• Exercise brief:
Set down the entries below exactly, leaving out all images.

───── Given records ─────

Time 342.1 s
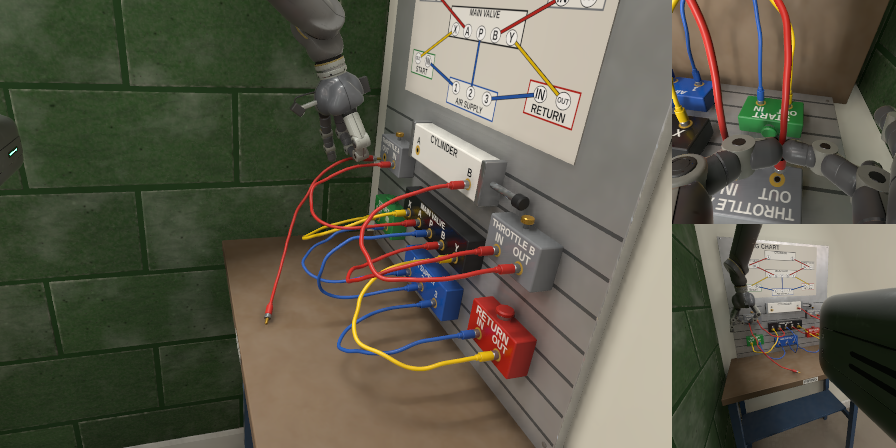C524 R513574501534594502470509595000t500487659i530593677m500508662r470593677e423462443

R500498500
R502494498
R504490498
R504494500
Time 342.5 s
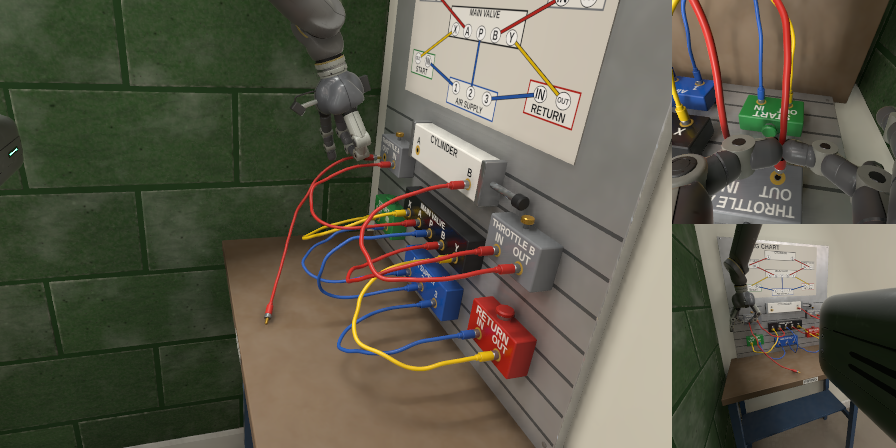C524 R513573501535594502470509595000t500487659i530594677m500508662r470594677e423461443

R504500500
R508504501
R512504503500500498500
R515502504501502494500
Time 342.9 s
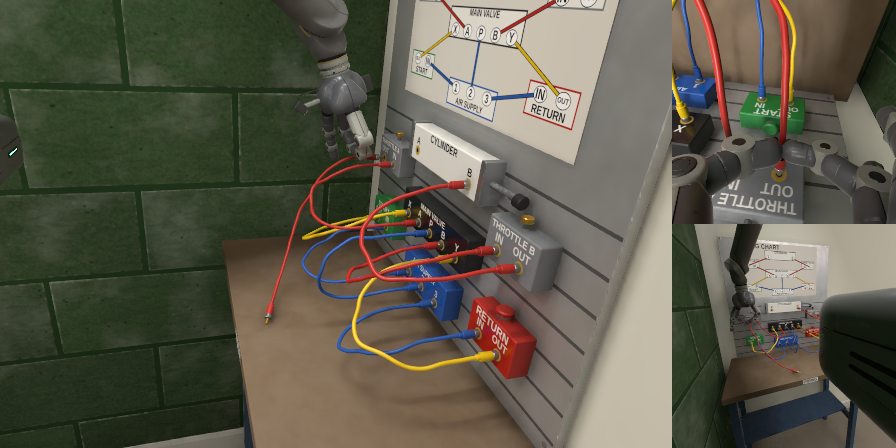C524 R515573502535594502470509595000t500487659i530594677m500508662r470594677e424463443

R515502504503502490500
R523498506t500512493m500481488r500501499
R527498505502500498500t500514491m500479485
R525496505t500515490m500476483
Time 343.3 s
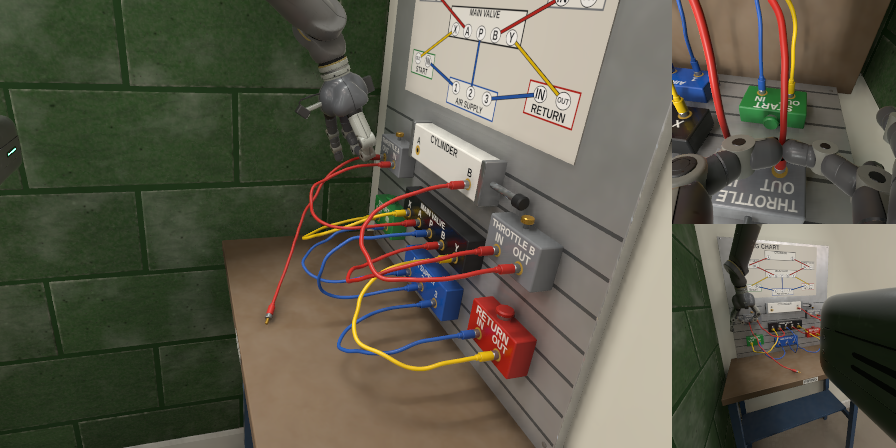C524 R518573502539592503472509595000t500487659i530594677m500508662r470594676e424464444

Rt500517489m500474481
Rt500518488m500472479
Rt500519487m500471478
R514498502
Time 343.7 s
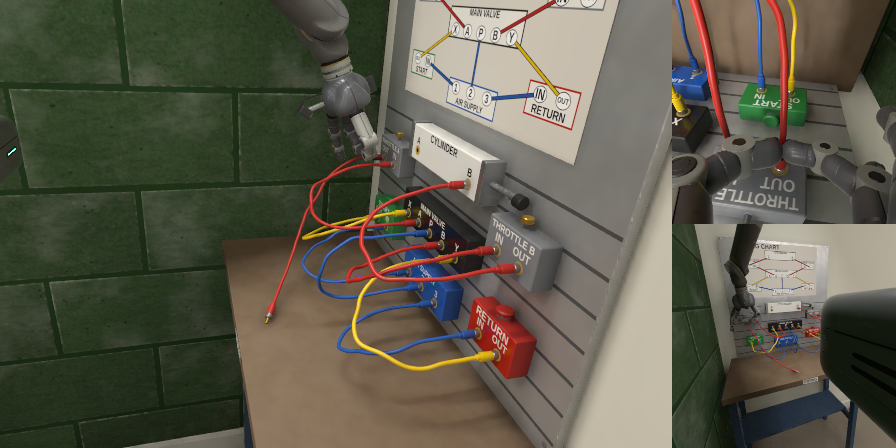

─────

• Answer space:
Time 342.1 s
C524 R513574501534594502470509595000t500487659i530593677m500508662r470593677e423462443

R500498500
R502494498
R504490498
R504494500
Time 342.5 s
C524 R513573501535594502470509595000t500487659i530594677m500508662r470594677e423461443

R504500500
R508504501
R512504503500500498500
R515502504501502494500
Time 342.9 s
C524 R515573502535594502470509595000t500487659i530594677m500508662r470594677e424463443

R515502504503502490500
R523498506t500512493m500481488r500501499
R527498505502500498500t500514491m500479485
R525496505t500515490m500476483
Time 343.3 s
C524 R518573502539592503472509595000t500487659i530594677m500508662r470594676e424464444

Rt500517489m500474481
Rt500518488m500472479
Rt500519487m500471478
R514498502
Time 343.7 s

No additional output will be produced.